Choose train or hire for each gap. Train when someone adjacent could earn the second mark within a month of rotation; hire when the skill has no neighbor, and file the rubric row as the interview loop.
Start one org-bar move this month. One sentence of expectation added where role definitions live, one protected weekly hour for learning, or one AI-usage question for the next review cycle, with a date on it.
Scale it down: if the team is you alone, every column has one mark by definition; write the rubric rows anyway, because they become your first-hire interview loop.
Keep the page beside the owner map, so the operating review can check both together.
Chapter Summary
- The skills that run an AI product concentrate quietly in one person, and that person's resignation turns your release gate into a wall.
- Four testable skills staff the operating layer: eval literacy, model judgment, behavior-spec writing, and failure triage.
- Eval literacy has the sharpest interview test: hand over a transcript of the product failing and ask for the check that would have caught it before ship.
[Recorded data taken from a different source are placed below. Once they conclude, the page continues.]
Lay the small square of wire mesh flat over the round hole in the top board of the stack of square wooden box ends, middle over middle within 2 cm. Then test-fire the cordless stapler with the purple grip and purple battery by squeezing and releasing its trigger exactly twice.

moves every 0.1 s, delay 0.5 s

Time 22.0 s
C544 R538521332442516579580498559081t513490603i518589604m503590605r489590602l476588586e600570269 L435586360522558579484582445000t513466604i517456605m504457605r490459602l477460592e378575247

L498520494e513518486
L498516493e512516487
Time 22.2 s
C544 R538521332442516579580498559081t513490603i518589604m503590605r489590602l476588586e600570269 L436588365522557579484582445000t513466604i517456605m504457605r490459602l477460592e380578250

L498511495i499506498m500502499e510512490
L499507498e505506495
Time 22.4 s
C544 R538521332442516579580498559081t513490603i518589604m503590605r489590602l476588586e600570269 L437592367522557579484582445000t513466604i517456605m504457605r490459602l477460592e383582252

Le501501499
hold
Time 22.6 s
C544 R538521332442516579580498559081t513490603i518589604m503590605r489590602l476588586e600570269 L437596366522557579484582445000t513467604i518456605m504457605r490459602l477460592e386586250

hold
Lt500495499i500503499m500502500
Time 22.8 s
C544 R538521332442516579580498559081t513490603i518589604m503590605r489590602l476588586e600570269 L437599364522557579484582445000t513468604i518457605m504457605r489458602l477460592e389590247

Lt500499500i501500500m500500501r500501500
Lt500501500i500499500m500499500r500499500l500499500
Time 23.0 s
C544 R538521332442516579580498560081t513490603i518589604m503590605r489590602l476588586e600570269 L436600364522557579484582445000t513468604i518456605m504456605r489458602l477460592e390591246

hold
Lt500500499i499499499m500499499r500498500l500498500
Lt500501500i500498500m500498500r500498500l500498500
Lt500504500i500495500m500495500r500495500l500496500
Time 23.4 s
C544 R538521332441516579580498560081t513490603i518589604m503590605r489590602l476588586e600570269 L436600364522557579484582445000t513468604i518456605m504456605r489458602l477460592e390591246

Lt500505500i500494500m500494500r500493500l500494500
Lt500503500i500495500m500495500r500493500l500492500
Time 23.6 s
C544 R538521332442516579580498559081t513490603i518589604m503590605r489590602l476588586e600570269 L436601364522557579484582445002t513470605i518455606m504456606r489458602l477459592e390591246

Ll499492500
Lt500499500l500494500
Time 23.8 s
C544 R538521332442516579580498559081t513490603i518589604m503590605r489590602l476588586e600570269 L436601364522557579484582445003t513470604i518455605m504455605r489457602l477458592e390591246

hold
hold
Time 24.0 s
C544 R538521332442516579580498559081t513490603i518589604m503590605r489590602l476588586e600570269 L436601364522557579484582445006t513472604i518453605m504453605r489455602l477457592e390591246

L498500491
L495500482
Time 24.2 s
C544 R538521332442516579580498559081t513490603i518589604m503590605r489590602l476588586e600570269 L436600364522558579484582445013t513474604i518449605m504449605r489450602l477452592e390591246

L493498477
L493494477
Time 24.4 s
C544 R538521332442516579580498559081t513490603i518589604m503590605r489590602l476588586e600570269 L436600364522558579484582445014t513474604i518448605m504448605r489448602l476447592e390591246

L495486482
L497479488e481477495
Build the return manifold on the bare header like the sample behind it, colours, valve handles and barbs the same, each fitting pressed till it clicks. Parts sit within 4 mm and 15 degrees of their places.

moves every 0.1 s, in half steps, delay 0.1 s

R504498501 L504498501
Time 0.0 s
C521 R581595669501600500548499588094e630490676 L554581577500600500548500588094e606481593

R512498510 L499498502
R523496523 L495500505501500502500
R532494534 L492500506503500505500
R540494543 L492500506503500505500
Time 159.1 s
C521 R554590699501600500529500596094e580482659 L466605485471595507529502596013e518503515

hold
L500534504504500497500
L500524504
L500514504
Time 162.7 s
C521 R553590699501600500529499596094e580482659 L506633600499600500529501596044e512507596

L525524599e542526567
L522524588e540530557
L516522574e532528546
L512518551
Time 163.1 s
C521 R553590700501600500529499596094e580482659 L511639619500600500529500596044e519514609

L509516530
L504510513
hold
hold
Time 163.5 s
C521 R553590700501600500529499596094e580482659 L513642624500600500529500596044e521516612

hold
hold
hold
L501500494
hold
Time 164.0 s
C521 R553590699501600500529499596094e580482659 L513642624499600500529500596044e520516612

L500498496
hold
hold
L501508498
- The owner map says who decides each row; the skills matrix says who else could, and a column with one mark means one resignation takes that skill to zero.
- A second mark usually costs a rotation or a walkthrough, not a hire.
- Shopify's memo moved AI competence from an individual advantage to the organization's baseline, with performance and peer reviews as the enforcement.
- Raise your own bar in the same order: write the expectation down, make the learning possible, then measure it in reviews.
- An expectation without training measures who already had the skill.
- A specialist accelerates the baseline but cannot replace it; measure them on what others can now do alone.
- Your team plan is the last input; Write your Operations Charter and run the operating review binds this part's artifacts into one page.
Sources
- Lütke, T. (2025). "Reflexive AI usage is now a baseline expectation at Shopify." Internal memo, posted in full by the author on X, April 7, 2025; all memo quotes are from the posted text (last verified July 2026).
- CNBC (2025). "Shopify CEO says staffers need to prove jobs can't be done by AI before asking for more headcount." April 7, 2025.
- First Round Review (2025). "From Memo to Movement: Shopify's Cultural Adoption of AI." On the follow-through: AI-usage questions in 360 reviews and internal model access without quotas (last verified July 2026).